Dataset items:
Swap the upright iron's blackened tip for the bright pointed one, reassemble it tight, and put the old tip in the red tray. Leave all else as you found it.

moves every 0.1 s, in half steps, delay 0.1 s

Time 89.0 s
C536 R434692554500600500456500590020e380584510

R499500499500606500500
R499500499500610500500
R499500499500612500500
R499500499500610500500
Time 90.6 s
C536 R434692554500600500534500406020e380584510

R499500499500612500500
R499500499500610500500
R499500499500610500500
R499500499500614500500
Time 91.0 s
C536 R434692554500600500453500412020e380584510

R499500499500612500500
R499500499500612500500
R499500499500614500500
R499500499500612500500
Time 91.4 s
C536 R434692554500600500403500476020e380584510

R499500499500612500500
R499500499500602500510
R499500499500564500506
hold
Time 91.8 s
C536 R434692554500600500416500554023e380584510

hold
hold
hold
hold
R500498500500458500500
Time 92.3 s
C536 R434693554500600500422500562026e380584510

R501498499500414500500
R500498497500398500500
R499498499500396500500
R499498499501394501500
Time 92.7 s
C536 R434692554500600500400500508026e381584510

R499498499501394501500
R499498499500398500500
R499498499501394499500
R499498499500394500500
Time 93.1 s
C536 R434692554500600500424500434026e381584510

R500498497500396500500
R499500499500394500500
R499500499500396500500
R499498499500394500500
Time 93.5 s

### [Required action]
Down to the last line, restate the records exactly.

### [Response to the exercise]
Swap the upright iron's blackened tip for the bright pointed one, reassemble it tight, and put the old tip in the red tray. Leave all else as you found it.

moves every 0.1 s, in half steps, delay 0.1 s

Time 89.0 s
C536 R434692554500600500456500590020e380584510

R499500499500606500500
R499500499500610500500
R499500499500612500500
R499500499500610500500
Time 90.6 s
C536 R434692554500600500534500406020e380584510

R499500499500612500500
R499500499500610500500
R499500499500610500500
R499500499500614500500
Time 91.0 s
C536 R434692554500600500453500412020e380584510

R499500499500612500500
R499500499500612500500
R499500499500614500500
R499500499500612500500
Time 91.4 s
C536 R434692554500600500403500476020e380584510

R499500499500612500500
R499500499500602500510
R499500499500564500506
hold
Time 91.8 s
C536 R434692554500600500416500554023e380584510

hold
hold
hold
hold
R500498500500458500500
Time 92.3 s
C536 R434693554500600500422500562026e380584510

R501498499500414500500
R500498497500398500500
R499498499500396500500
R499498499501394501500
Time 92.7 s
C536 R434692554500600500400500508026e381584510

R499498499501394501500
R499498499500398500500
R499498499501394499500
R499498499500394500500
Time 93.1 s
C536 R434692554500600500424500434026e381584510

R500498497500396500500
R499500499500394500500
R499500499500396500500
R499498499500394500500
Time 93.5 s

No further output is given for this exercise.